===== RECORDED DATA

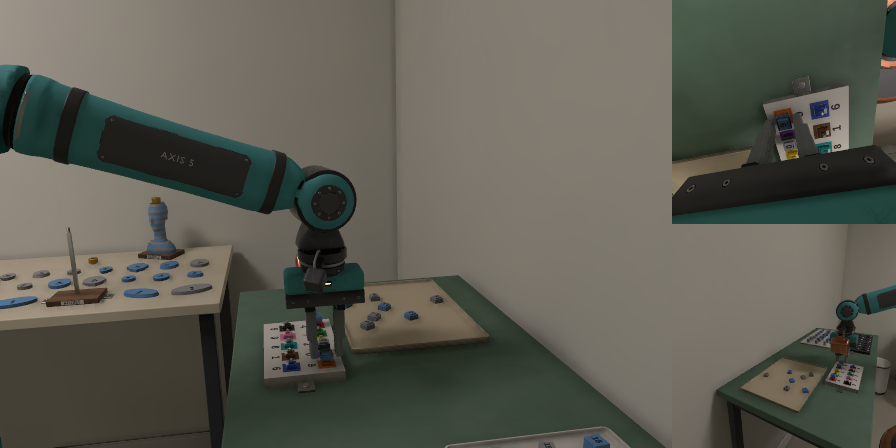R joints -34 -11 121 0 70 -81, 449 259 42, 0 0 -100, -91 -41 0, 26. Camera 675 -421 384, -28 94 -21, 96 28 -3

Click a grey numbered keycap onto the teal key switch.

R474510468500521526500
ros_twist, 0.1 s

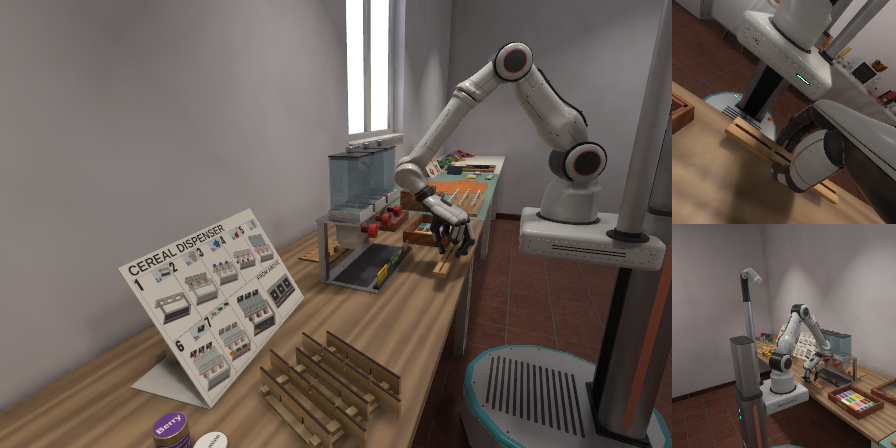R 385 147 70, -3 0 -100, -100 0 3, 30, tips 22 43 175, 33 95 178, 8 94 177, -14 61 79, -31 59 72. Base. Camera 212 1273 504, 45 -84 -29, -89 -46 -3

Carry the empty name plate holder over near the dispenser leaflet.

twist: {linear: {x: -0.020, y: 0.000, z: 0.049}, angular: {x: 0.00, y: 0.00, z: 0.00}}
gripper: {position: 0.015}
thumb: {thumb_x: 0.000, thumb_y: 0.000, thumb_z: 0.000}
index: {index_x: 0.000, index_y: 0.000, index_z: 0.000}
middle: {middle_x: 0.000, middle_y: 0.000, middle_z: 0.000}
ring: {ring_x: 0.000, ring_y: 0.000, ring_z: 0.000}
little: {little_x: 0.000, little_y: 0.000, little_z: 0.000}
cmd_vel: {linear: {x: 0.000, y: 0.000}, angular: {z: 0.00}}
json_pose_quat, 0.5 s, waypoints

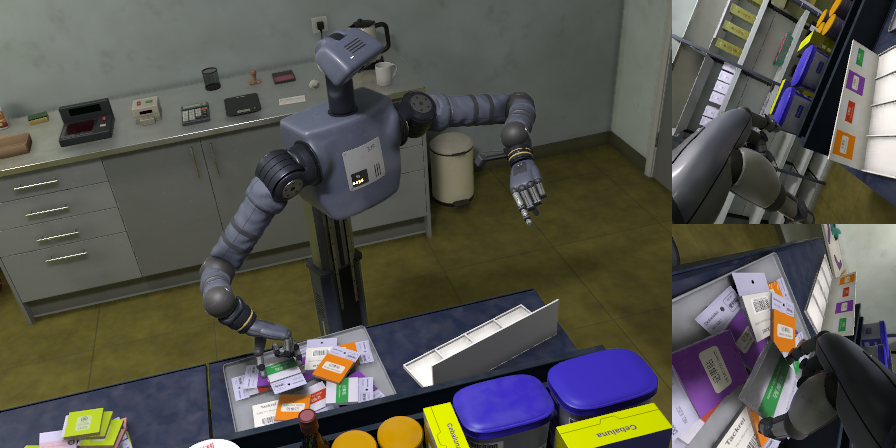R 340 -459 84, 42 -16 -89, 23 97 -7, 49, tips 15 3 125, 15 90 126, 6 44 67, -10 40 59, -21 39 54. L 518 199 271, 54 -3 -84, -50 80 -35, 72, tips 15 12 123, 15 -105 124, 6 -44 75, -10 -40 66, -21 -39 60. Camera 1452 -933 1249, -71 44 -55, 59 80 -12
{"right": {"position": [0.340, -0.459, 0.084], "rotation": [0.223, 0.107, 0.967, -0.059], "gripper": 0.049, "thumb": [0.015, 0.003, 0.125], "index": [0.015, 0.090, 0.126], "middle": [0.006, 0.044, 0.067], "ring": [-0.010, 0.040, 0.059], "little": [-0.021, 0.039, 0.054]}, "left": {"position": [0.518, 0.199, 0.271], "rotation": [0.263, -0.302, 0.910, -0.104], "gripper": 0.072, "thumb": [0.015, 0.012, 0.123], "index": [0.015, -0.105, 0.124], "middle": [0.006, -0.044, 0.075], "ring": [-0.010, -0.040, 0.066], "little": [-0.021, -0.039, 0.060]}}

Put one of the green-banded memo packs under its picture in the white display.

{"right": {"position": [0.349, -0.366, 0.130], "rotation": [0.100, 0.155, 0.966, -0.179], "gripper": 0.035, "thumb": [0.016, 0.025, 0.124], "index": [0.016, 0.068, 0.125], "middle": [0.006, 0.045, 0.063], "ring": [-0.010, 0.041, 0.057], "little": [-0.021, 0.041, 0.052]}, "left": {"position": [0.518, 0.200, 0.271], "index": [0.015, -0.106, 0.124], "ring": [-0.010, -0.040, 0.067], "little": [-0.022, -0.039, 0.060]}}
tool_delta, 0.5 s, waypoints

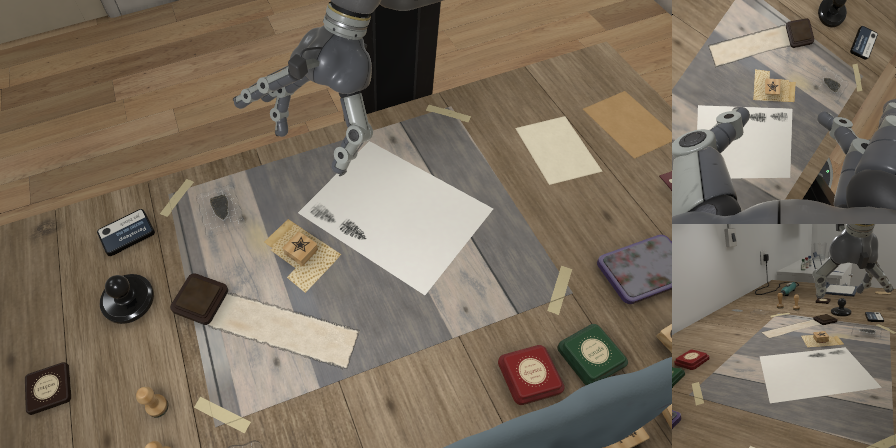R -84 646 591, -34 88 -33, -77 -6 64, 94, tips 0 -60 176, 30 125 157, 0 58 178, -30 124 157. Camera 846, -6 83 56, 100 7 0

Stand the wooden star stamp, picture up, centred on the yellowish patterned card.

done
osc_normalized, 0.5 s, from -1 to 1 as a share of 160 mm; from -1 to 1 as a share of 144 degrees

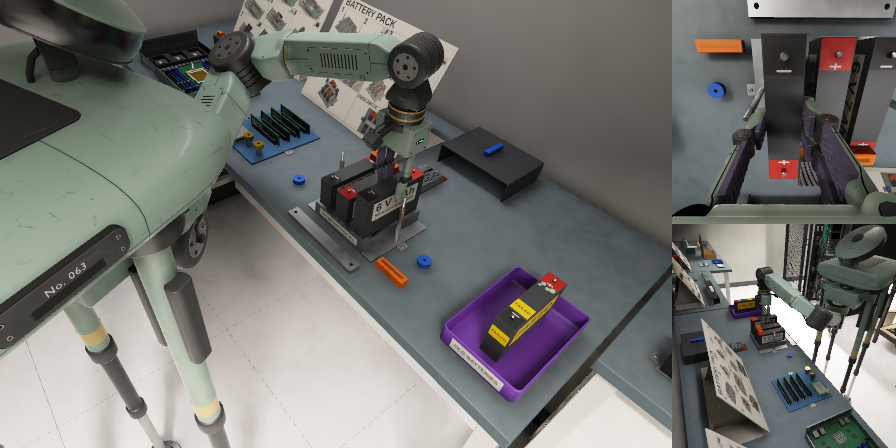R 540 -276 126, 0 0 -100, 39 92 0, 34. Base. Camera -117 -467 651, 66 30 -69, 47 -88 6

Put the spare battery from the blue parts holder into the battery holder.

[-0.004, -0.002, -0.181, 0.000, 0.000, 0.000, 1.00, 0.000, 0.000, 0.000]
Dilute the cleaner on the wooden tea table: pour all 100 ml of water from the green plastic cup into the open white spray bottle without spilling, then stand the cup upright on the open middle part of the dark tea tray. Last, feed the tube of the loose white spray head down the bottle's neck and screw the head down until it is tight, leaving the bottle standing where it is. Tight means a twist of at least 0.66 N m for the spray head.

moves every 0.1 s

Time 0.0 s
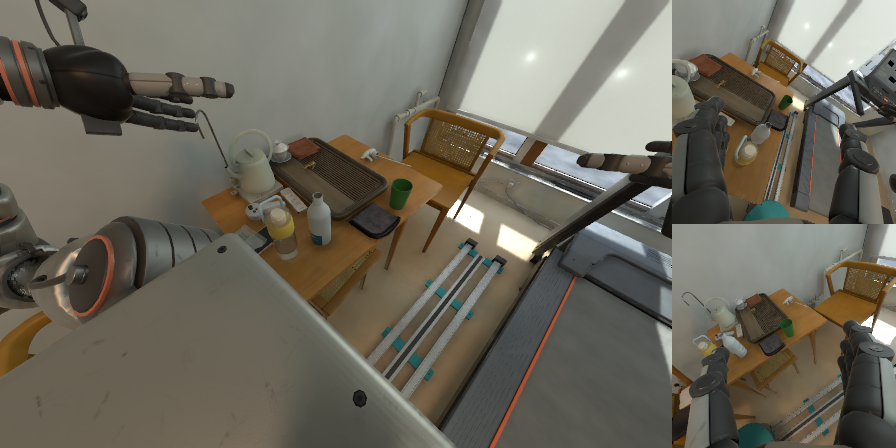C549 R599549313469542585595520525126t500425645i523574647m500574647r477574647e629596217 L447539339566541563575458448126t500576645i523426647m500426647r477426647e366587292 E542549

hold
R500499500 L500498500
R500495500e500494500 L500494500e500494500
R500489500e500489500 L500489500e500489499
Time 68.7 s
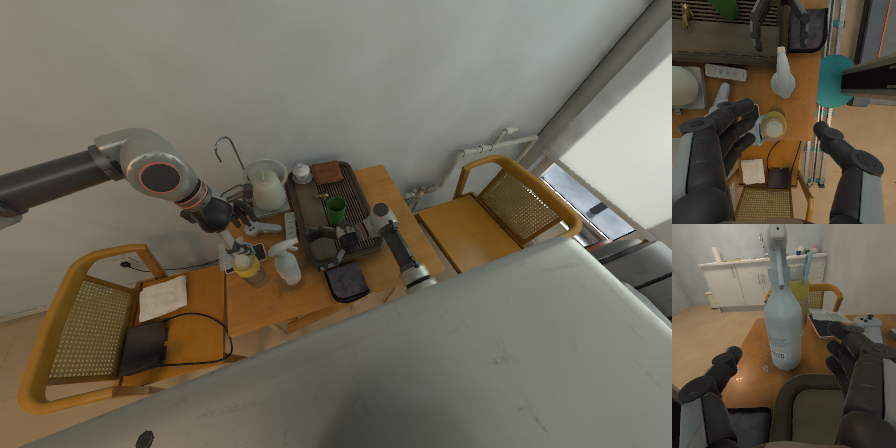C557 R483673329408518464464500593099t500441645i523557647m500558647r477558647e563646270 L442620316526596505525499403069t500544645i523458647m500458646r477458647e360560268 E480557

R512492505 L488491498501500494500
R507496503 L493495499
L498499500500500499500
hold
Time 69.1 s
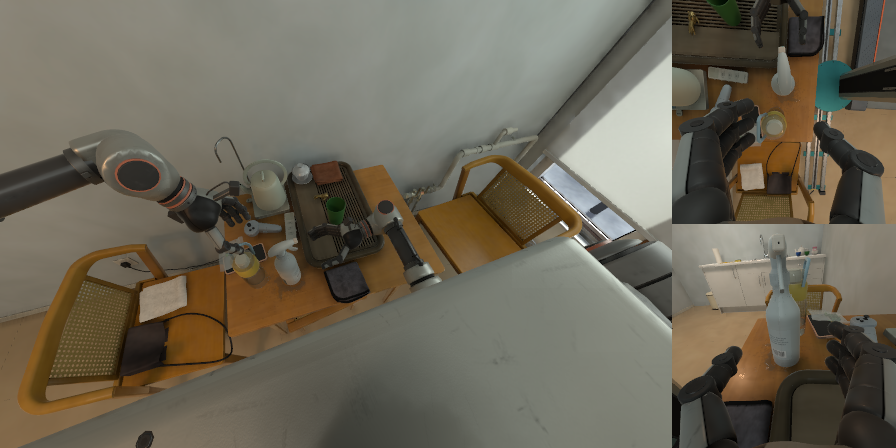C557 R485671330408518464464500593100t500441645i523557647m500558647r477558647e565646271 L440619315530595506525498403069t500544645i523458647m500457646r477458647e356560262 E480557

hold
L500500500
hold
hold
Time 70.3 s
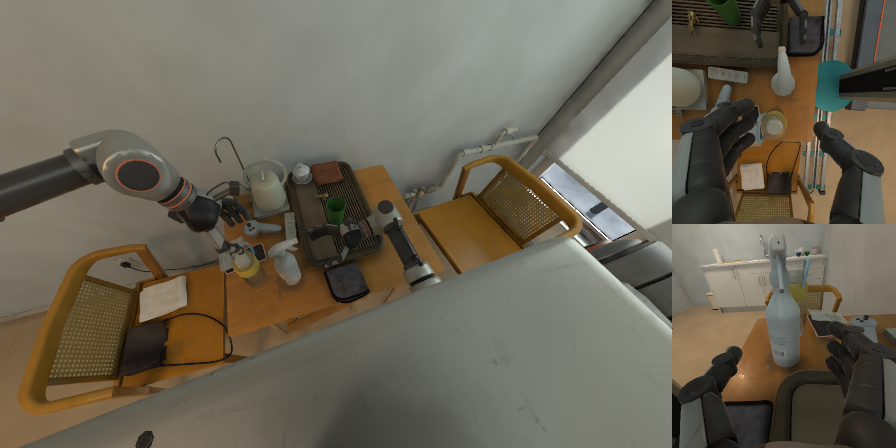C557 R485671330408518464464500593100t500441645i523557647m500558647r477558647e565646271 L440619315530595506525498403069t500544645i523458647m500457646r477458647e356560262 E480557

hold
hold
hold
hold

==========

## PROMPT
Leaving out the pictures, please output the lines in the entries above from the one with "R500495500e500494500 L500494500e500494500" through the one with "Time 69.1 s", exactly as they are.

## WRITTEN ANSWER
R500495500e500494500 L500494500e500494500
R500489500e500489500 L500489500e500489499
Time 68.7 s
C557 R483673329408518464464500593099t500441645i523557647m500558647r477558647e563646270 L442620316526596505525499403069t500544645i523458647m500458646r477458647e360560268 E480557

R512492505 L488491498501500494500
R507496503 L493495499
L498499500500500499500
hold
Time 69.1 s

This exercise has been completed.